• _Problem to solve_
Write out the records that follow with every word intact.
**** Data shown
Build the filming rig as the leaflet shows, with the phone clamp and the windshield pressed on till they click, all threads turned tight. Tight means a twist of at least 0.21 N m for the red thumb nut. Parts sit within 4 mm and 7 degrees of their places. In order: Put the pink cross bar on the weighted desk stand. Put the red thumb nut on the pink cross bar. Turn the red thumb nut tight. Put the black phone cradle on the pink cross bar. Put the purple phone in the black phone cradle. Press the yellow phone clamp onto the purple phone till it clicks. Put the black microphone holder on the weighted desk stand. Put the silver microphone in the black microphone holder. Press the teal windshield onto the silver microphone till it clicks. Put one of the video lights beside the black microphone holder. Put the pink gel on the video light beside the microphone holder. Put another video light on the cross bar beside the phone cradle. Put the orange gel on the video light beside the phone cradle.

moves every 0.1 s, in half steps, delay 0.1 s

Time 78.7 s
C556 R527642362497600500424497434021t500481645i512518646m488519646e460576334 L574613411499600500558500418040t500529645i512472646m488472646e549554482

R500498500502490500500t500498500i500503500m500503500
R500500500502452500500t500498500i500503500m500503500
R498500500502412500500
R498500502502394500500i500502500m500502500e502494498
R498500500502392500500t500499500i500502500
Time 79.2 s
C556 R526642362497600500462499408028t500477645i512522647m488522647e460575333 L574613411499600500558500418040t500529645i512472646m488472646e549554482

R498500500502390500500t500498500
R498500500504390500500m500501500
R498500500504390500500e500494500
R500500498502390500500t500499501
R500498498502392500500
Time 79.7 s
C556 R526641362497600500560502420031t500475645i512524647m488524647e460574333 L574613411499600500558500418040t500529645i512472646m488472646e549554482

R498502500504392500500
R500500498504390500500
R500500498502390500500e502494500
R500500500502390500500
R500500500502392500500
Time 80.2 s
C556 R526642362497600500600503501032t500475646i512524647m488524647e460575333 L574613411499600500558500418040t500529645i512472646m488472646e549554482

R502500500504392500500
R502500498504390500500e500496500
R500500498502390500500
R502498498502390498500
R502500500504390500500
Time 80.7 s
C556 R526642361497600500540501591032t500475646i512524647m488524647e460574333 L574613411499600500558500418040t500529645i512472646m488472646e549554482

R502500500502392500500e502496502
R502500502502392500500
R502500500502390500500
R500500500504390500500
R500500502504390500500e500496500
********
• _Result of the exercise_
Build the filming rig as the leaflet shows, with the phone clamp and the windshield pressed on till they click, all threads turned tight. Tight means a twist of at least 0.21 N m for the red thumb nut. Parts sit within 4 mm and 7 degrees of their places. In order: Put the pink cross bar on the weighted desk stand. Put the red thumb nut on the pink cross bar. Turn the red thumb nut tight. Put the black phone cradle on the pink cross bar. Put the purple phone in the black phone cradle. Press the yellow phone clamp onto the purple phone till it clicks. Put the black microphone holder on the weighted desk stand. Put the silver microphone in the black microphone holder. Press the teal windshield onto the silver microphone till it clicks. Put one of the video lights beside the black microphone holder. Put the pink gel on the video light beside the microphone holder. Put another video light on the cross bar beside the phone cradle. Put the orange gel on the video light beside the phone cradle.

moves every 0.1 s, in half steps, delay 0.1 s

Time 78.7 s
C556 R527642362497600500424497434021t500481645i512518646m488519646e460576334 L574613411499600500558500418040t500529645i512472646m488472646e549554482

R500498500502490500500t500498500i500503500m500503500
R500500500502452500500t500498500i500503500m500503500
R498500500502412500500
R498500502502394500500i500502500m500502500e502494498
R498500500502392500500t500499500i500502500
Time 79.2 s
C556 R526642362497600500462499408028t500477645i512522647m488522647e460575333 L574613411499600500558500418040t500529645i512472646m488472646e549554482

R498500500502390500500t500498500
R498500500504390500500m500501500
R498500500504390500500e500494500
R500500498502390500500t500499501
R500498498502392500500
Time 79.7 s
C556 R526641362497600500560502420031t500475645i512524647m488524647e460574333 L574613411499600500558500418040t500529645i512472646m488472646e549554482

R498502500504392500500
R500500498504390500500
R500500498502390500500e502494500
R500500500502390500500
R500500500502392500500
Time 80.2 s
C556 R526642362497600500600503501032t500475646i512524647m488524647e460575333 L574613411499600500558500418040t500529645i512472646m488472646e549554482

R502500500504392500500
R502500498504390500500e500496500
R500500498502390500500
R502498498502390498500
R502500500504390500500
Time 80.7 s
C556 R526642361497600500540501591032t500475646i512524647m488524647e460574333 L574613411499600500558500418040t500529645i512472646m488472646e549554482

R502500500502392500500e502496502
R502500502502392500500
R502500500502390500500
R500500500504390500500
R500500502504390500500e500496500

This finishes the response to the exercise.